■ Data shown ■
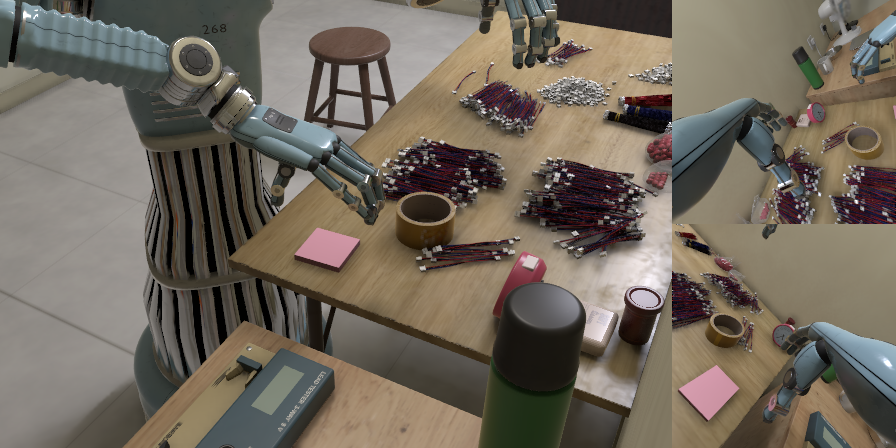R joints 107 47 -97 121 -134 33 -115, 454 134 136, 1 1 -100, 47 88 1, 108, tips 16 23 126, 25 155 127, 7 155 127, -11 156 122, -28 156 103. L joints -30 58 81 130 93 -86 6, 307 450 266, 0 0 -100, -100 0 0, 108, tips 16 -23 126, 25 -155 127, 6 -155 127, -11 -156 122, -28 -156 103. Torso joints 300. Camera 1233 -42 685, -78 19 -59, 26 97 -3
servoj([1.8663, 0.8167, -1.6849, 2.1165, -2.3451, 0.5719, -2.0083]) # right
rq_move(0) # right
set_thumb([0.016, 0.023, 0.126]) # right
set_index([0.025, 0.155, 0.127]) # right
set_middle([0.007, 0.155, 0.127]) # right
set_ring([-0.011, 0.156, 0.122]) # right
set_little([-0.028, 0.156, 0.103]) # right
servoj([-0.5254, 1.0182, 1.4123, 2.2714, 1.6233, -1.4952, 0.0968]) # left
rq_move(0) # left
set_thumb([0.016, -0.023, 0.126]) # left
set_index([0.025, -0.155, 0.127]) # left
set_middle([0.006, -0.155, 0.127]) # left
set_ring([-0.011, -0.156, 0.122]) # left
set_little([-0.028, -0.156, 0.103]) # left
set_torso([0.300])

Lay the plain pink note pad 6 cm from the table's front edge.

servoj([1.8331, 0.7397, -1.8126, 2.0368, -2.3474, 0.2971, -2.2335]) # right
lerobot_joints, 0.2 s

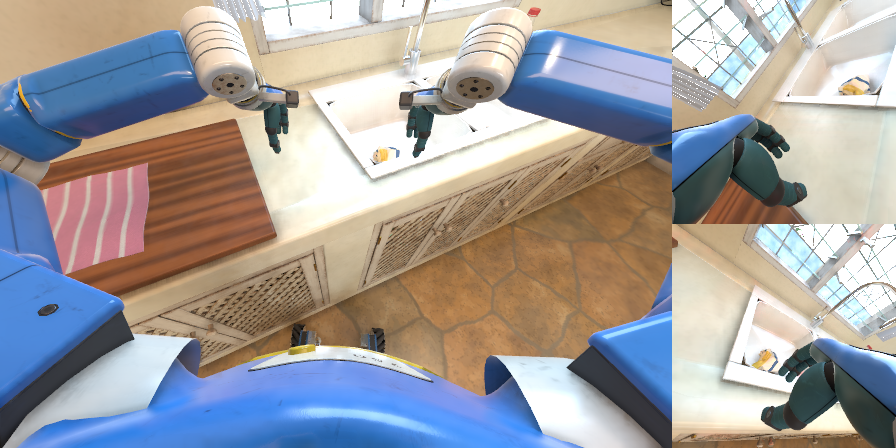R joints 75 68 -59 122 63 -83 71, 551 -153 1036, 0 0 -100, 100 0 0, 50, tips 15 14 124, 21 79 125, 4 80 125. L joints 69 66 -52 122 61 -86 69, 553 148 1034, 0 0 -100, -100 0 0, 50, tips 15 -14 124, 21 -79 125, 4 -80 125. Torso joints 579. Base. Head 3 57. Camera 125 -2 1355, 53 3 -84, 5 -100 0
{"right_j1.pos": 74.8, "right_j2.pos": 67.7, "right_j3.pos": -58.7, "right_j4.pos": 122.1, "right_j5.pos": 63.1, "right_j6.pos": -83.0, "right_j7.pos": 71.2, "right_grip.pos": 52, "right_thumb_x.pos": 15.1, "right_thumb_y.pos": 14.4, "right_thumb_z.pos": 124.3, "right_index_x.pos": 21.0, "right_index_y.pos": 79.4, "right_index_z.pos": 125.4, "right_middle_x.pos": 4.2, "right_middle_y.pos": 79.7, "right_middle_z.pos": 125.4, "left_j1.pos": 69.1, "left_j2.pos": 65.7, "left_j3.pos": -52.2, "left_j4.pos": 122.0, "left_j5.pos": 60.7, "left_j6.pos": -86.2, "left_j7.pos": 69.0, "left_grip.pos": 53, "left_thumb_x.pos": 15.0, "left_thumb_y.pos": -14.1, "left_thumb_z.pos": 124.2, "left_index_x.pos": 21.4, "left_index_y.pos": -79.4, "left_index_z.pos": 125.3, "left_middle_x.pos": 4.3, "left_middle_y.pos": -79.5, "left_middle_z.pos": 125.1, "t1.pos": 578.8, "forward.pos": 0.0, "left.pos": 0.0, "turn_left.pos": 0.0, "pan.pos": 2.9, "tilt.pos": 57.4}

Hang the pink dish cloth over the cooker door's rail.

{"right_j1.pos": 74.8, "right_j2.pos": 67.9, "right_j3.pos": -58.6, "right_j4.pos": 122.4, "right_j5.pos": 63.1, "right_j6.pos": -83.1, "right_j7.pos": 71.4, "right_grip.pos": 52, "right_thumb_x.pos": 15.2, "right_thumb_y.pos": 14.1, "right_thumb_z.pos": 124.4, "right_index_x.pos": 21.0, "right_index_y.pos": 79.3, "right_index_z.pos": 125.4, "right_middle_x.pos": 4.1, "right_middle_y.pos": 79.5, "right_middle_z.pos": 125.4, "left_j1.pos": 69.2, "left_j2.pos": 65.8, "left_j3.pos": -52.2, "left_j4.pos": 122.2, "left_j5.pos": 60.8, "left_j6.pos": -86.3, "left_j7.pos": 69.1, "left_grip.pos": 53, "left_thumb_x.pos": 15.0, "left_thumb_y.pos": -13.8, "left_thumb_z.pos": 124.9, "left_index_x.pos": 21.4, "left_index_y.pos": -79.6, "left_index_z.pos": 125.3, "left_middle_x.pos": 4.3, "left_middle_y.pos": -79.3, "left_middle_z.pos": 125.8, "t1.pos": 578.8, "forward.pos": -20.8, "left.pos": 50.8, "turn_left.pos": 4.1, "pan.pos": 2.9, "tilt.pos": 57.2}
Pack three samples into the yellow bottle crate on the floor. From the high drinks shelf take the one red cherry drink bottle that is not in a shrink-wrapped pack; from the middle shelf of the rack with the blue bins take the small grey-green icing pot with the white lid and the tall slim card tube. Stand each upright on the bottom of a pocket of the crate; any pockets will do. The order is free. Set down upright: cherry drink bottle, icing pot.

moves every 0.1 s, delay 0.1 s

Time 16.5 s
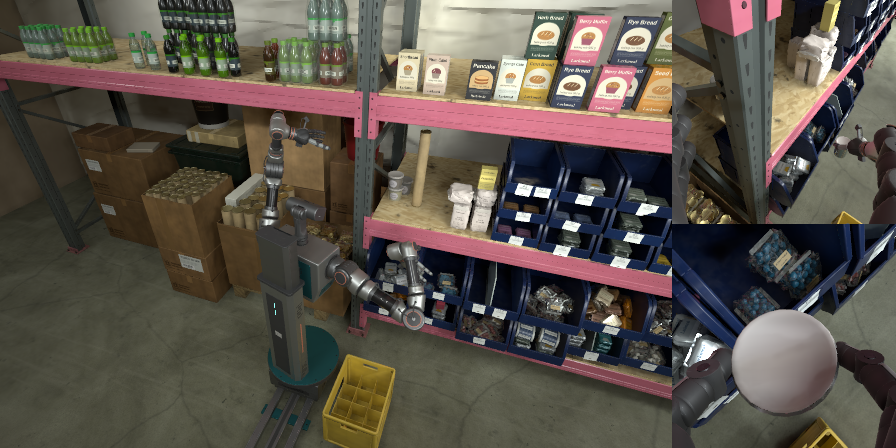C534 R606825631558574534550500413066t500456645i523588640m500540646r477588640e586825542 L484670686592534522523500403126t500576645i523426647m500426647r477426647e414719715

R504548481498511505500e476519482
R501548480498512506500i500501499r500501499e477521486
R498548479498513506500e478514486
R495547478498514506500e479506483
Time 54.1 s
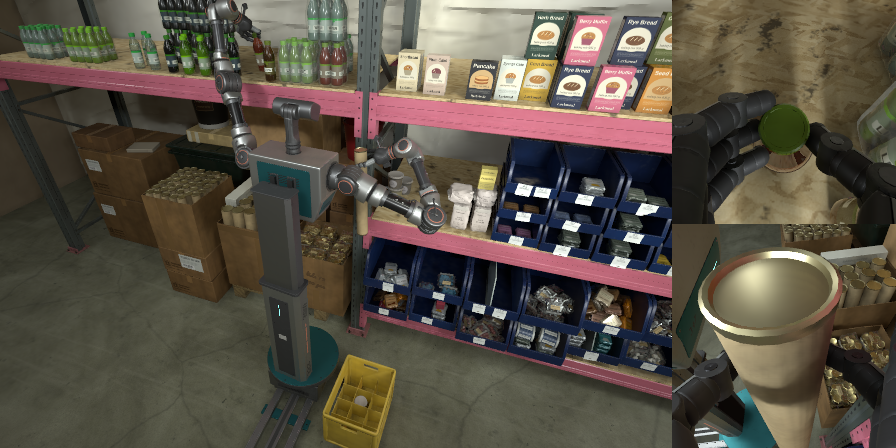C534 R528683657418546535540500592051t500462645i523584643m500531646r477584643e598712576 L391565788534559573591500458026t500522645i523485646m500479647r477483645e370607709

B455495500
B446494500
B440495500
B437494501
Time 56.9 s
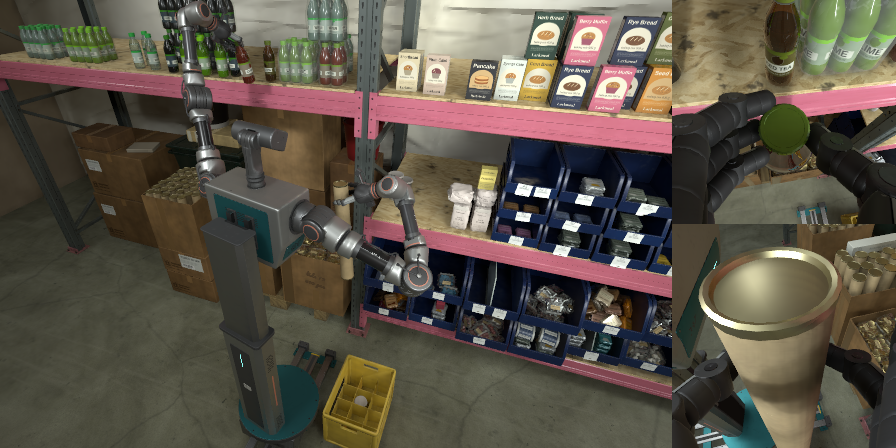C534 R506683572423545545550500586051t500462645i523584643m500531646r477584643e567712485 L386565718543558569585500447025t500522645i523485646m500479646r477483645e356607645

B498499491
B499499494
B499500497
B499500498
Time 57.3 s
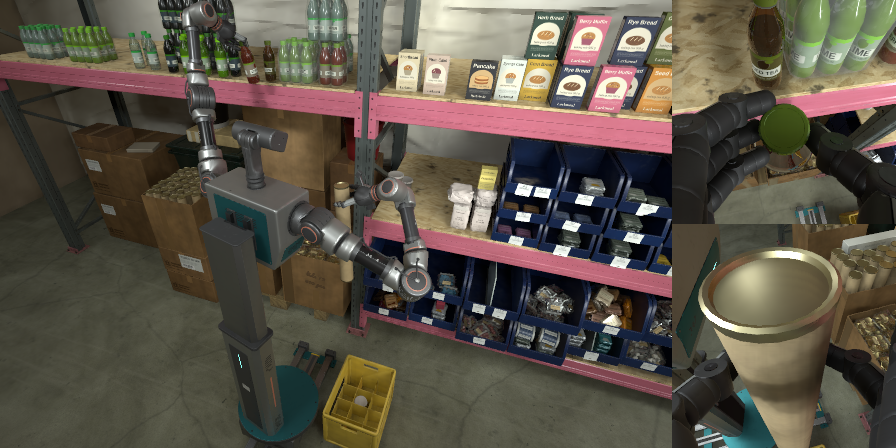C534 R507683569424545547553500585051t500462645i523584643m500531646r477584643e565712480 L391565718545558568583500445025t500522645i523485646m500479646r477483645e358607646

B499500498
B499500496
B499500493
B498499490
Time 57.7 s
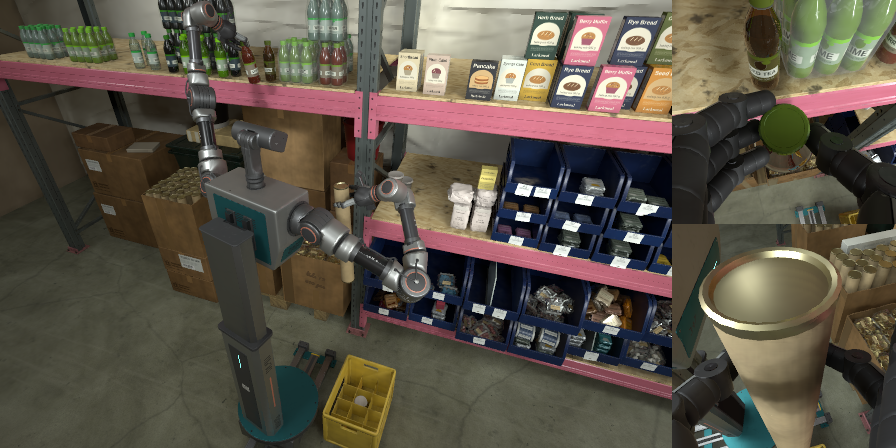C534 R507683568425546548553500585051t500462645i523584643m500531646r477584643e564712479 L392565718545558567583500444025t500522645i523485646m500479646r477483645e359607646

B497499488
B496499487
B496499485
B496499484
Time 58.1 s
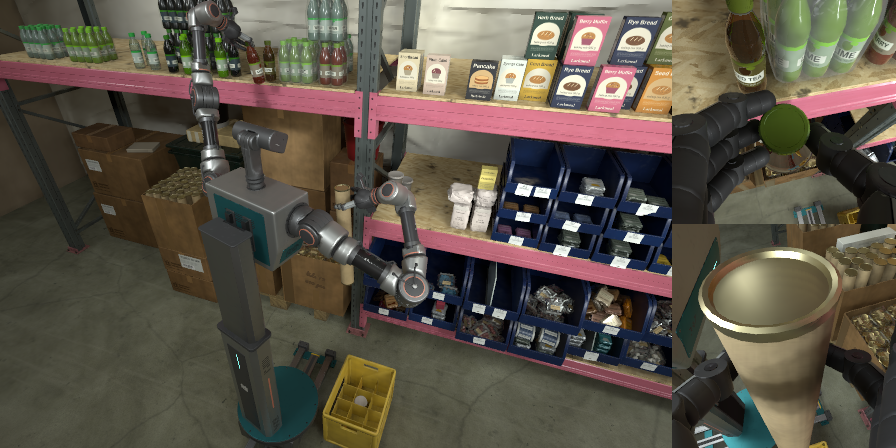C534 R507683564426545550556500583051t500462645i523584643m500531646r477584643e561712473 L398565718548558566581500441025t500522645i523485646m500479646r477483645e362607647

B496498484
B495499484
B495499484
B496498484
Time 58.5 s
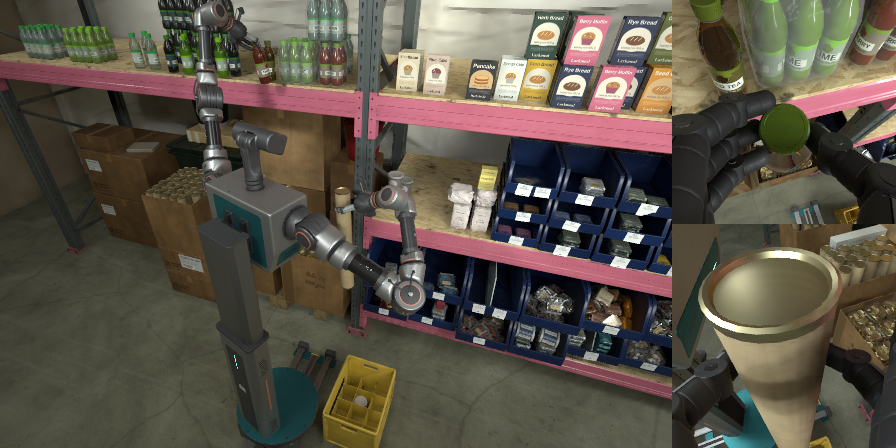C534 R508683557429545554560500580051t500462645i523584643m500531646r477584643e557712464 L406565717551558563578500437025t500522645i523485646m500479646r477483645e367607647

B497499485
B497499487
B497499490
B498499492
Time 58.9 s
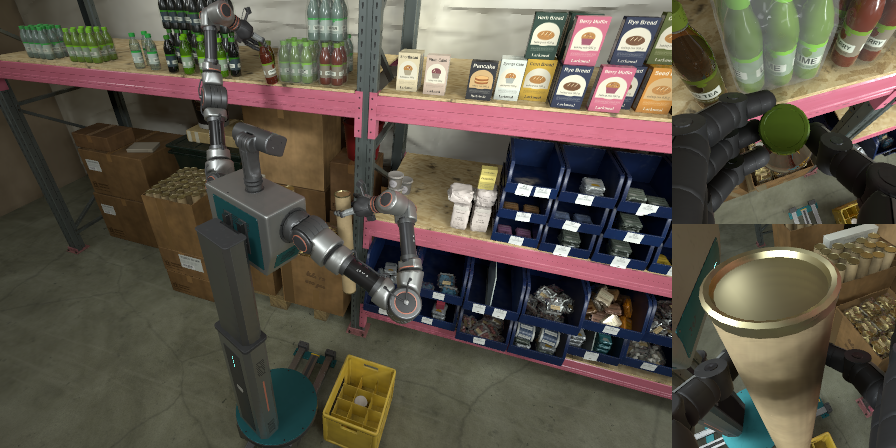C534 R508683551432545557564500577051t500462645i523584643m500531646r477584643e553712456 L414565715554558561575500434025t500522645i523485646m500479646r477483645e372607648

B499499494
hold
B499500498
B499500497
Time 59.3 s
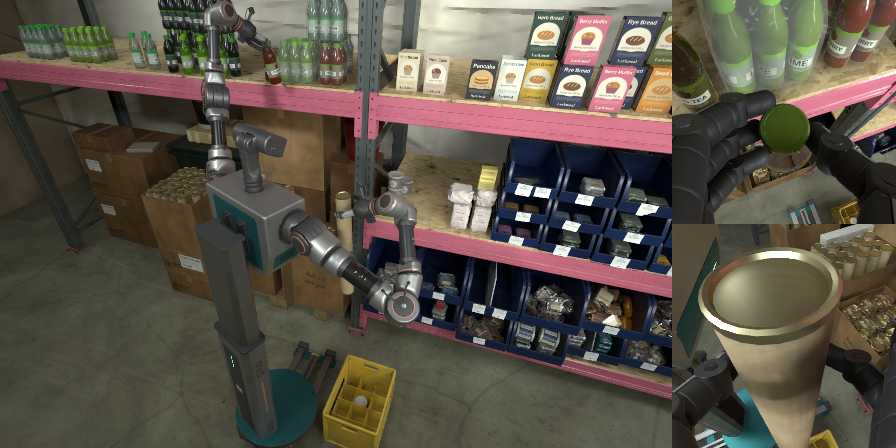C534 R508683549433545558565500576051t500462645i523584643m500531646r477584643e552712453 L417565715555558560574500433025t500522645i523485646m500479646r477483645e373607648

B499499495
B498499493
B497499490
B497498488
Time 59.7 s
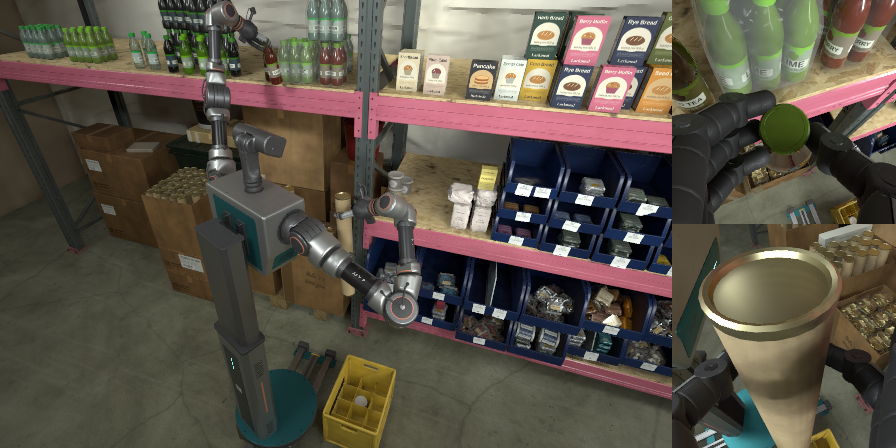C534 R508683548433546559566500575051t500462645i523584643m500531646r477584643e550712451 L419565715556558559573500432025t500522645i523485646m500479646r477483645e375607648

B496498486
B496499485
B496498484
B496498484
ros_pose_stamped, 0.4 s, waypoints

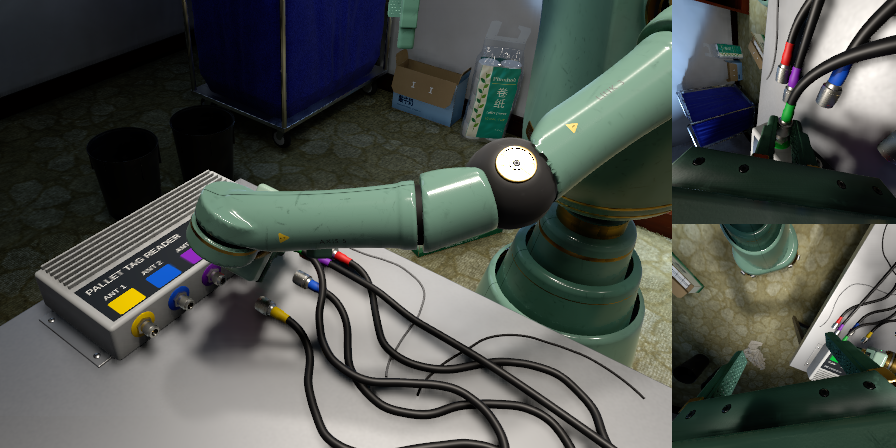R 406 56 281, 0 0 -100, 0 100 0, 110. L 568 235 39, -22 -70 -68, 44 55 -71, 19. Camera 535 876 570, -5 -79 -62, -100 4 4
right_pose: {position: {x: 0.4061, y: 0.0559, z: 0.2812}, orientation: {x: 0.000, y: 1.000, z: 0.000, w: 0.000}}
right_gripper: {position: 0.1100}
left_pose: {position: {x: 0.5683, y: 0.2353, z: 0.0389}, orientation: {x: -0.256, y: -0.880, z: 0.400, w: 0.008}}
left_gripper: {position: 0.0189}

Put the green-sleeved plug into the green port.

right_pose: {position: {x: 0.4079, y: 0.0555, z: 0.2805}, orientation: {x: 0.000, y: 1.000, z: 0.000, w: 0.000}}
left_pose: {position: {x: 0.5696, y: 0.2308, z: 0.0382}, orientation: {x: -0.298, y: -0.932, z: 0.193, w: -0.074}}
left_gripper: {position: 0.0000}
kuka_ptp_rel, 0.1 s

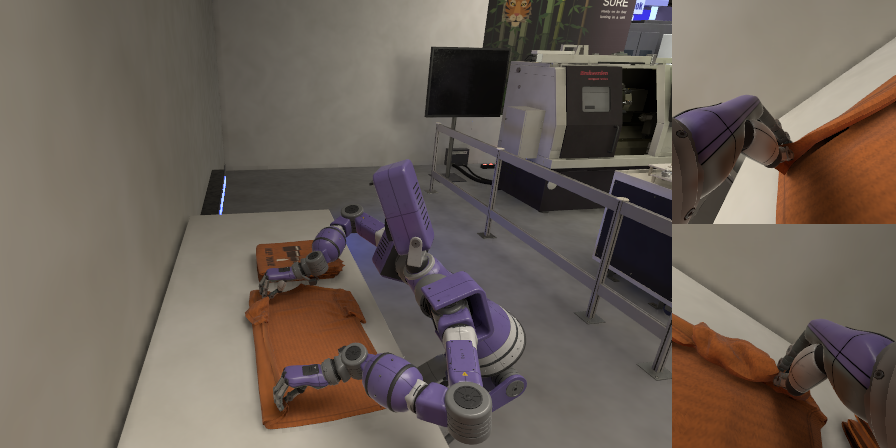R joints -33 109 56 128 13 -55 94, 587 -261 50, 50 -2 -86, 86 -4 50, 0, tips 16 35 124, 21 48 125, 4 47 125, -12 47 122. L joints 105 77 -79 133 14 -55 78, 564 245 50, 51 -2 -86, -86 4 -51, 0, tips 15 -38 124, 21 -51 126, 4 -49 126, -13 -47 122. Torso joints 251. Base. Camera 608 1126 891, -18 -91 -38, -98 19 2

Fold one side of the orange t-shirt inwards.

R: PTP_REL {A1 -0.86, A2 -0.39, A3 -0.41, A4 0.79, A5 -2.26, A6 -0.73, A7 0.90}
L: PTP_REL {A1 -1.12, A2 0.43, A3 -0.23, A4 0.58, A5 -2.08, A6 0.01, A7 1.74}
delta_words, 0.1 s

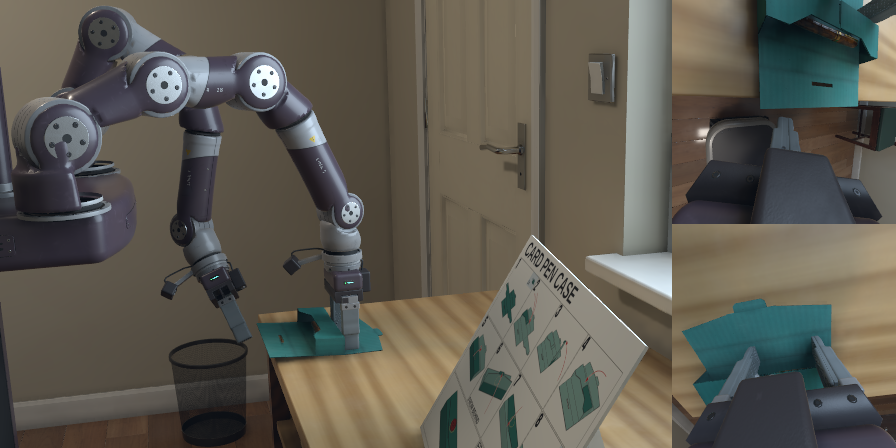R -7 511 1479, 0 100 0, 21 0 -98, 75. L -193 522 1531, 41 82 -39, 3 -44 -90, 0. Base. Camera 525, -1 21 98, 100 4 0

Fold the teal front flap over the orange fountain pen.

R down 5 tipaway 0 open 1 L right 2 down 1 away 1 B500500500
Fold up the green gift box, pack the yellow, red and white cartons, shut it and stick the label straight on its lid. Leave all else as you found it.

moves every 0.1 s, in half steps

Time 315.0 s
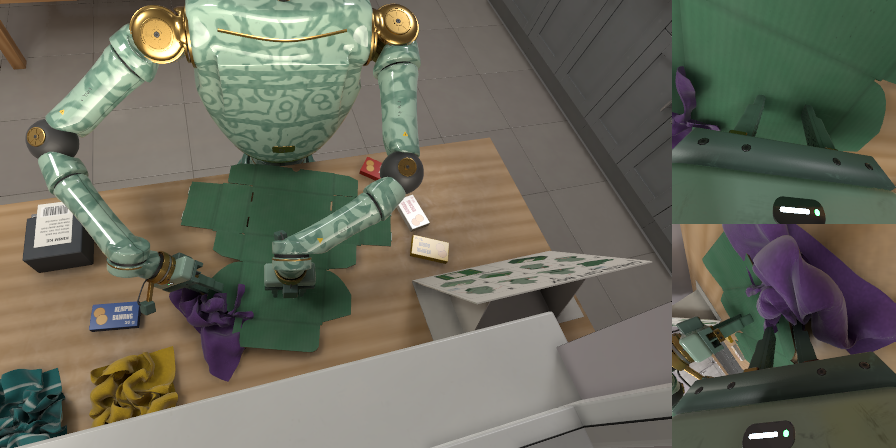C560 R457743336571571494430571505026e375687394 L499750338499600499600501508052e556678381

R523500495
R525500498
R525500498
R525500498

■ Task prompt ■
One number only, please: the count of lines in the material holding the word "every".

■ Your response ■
2